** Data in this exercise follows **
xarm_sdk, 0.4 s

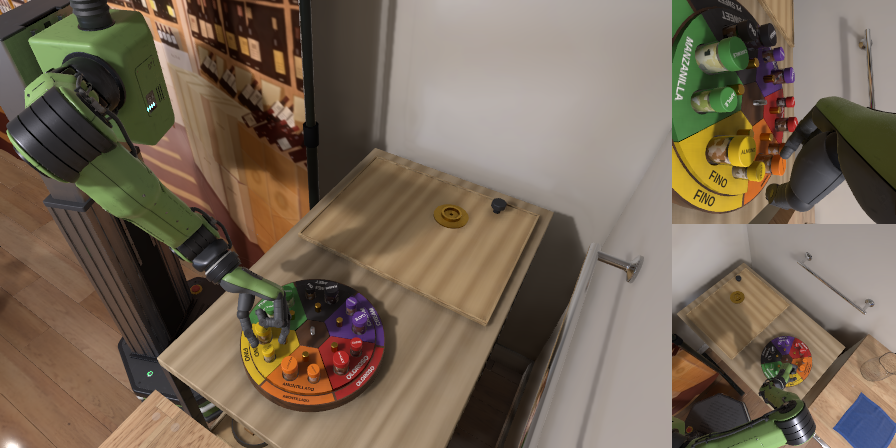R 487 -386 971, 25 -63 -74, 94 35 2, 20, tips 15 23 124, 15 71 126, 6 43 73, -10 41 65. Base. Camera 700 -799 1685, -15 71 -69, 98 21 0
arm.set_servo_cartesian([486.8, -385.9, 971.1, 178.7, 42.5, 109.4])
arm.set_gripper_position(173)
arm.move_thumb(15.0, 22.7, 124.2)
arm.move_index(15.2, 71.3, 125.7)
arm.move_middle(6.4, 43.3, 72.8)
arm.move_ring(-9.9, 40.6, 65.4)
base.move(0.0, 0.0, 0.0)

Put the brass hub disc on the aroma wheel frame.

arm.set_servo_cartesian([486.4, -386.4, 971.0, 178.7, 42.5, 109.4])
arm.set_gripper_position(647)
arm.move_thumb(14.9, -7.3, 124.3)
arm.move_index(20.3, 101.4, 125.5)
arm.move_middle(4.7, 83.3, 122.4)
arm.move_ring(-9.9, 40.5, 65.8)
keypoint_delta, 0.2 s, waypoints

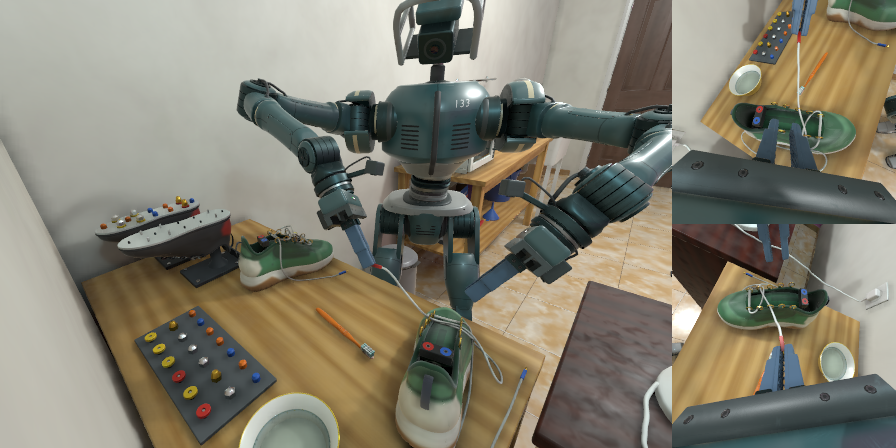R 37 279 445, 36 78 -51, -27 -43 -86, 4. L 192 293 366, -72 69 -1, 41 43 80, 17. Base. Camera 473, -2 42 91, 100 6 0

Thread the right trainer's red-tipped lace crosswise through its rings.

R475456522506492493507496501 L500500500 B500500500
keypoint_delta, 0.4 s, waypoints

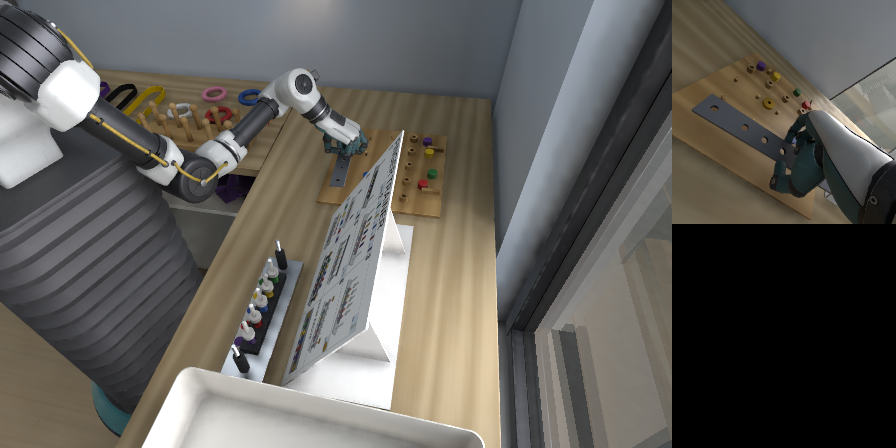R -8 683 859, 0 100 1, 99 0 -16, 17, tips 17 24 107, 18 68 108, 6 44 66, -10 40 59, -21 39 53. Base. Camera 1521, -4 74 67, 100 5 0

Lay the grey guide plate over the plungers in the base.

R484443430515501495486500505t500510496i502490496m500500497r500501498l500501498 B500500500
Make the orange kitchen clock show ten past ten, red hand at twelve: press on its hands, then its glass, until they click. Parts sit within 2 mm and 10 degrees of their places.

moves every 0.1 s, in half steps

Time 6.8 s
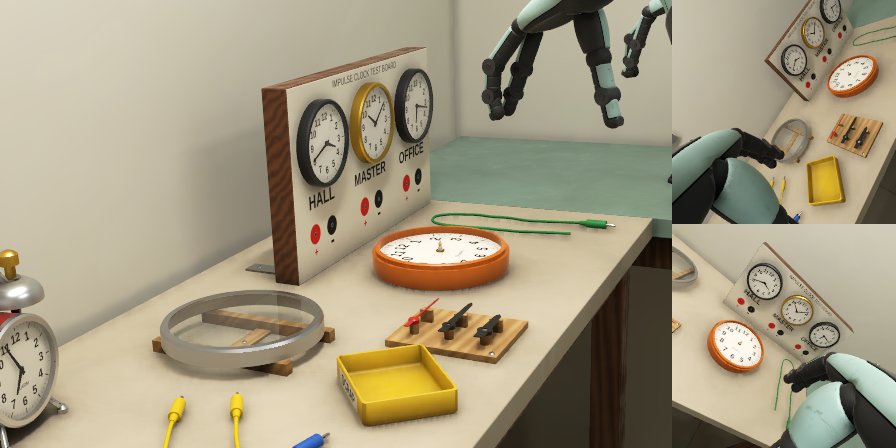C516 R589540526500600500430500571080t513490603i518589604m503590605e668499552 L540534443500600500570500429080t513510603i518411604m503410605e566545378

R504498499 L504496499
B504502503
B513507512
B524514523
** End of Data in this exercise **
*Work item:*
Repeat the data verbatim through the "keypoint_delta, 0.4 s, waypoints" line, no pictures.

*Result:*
xarm_sdk, 0.4 s

R 487 -386 971, 25 -63 -74, 94 35 2, 20, tips 15 23 124, 15 71 126, 6 43 73, -10 41 65. Base. Camera 700 -799 1685, -15 71 -69, 98 21 0
arm.set_servo_cartesian([486.8, -385.9, 971.1, 178.7, 42.5, 109.4])
arm.set_gripper_position(173)
arm.move_thumb(15.0, 22.7, 124.2)
arm.move_index(15.2, 71.3, 125.7)
arm.move_middle(6.4, 43.3, 72.8)
arm.move_ring(-9.9, 40.6, 65.4)
base.move(0.0, 0.0, 0.0)

Put the brass hub disc on the aroma wheel frame.

arm.set_servo_cartesian([486.4, -386.4, 971.0, 178.7, 42.5, 109.4])
arm.set_gripper_position(647)
arm.move_thumb(14.9, -7.3, 124.3)
arm.move_index(20.3, 101.4, 125.5)
arm.move_middle(4.7, 83.3, 122.4)
arm.move_ring(-9.9, 40.5, 65.8)
keypoint_delta, 0.2 s, waypoints

R 37 279 445, 36 78 -51, -27 -43 -86, 4. L 192 293 366, -72 69 -1, 41 43 80, 17. Base. Camera 473, -2 42 91, 100 6 0

Thread the right trainer's red-tipped lace crosswise through its rings.

R475456522506492493507496501 L500500500 B500500500
keypoint_delta, 0.4 s, waypoints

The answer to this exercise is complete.